Los armadores restringieron el acceso a los barcos durante la procesión marítima de Cedeira

La Voz F.?F. | CEDEIRA

SOCIEDAD

MARÍA VILLAR

?e lo pensaron concienzudamente y al final decidieron que la procesión marítima de la Virgen del Mar era sagrada. La flota de Cedeira (la mayoría, pero no toda) participó ayer en el homenaje que cada 16 de agosto rinde a los pescadores que dejaron la vida en el océano. Los barcos no iban llenos a rebosar. La prudencia se ha impuesto y para evitar accidentes -como el que ocurrió hace unos años en Aguiño y que acabó con una multa millonaria a un armador- el acceso a las embarcaciones estuvo muy restringido. Tanto que el muelle cedeirés permaneció vallado y vigilado por voluntarios de Protección Civil y por agentes de la Policía Local para evitar que la gente se colase sin control dentro los barcos. El sistema funcionó a la perfección. Dentro del volantero Berezmar, al que este año le tocó portar la imagen de la santa, los devotos iban sentados en improvisados bancos de madera colocados sólo para la ocasión para garantizar aún más la seguridad de los tripulantes. El emigrante En un rincón estaba sentado Donato Díaz, un cedeirés sesentón que ayer descubrió una de las tradiciones más arraigadas de su pueblo. Y es que Donato emigró en el 65 a Canadá para pescar bacalaos. Cinco meses al año fuera de casa convencieron a su mujer de que esa no era la vida que quería para su familia y en 1969 Donato tomó el tren a Suiza, donde trabajó en una fábrica de madera. Dentro de tres meses se instalará definitivamente en su villa natal.

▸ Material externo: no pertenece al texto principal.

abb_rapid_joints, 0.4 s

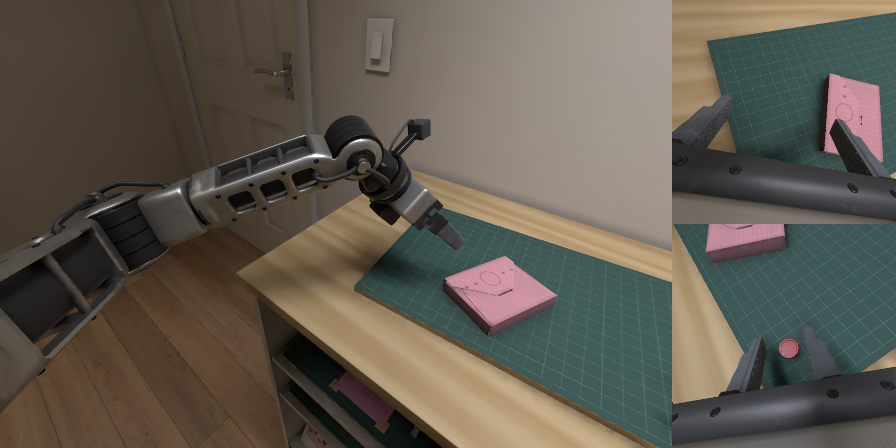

Pero, de momento, está volviendo a familiarizarse con esa Cedeira que se perdió en sus viajes por el extranjero. Donato, como las decenas de personas que viajaban en el barco de la santa, descubrió que la procesión marítima tiene su rituales. Tras dejar atrás un muelle lleno de curiosos que tuvieron que quedar en tierra, los barcos enfilaron el océano para alejarse unas dos millas de la costa. A la altura de la capilla de San Antonio se produce el momento culminante, cuando se lanzan al mar coronas y ramos de flores en señal de duelo por los marineros fallecidos. Es entonces cuando los barcos hacen sonar sus sirenas. Ya de regreso, la pandilla de Los Pifis (un grupo de amigos que portan a la santa desde hace una década) cumple con su misión de devolver a la Virgen del Mar a su hogar habitual: la iglesia parroquial.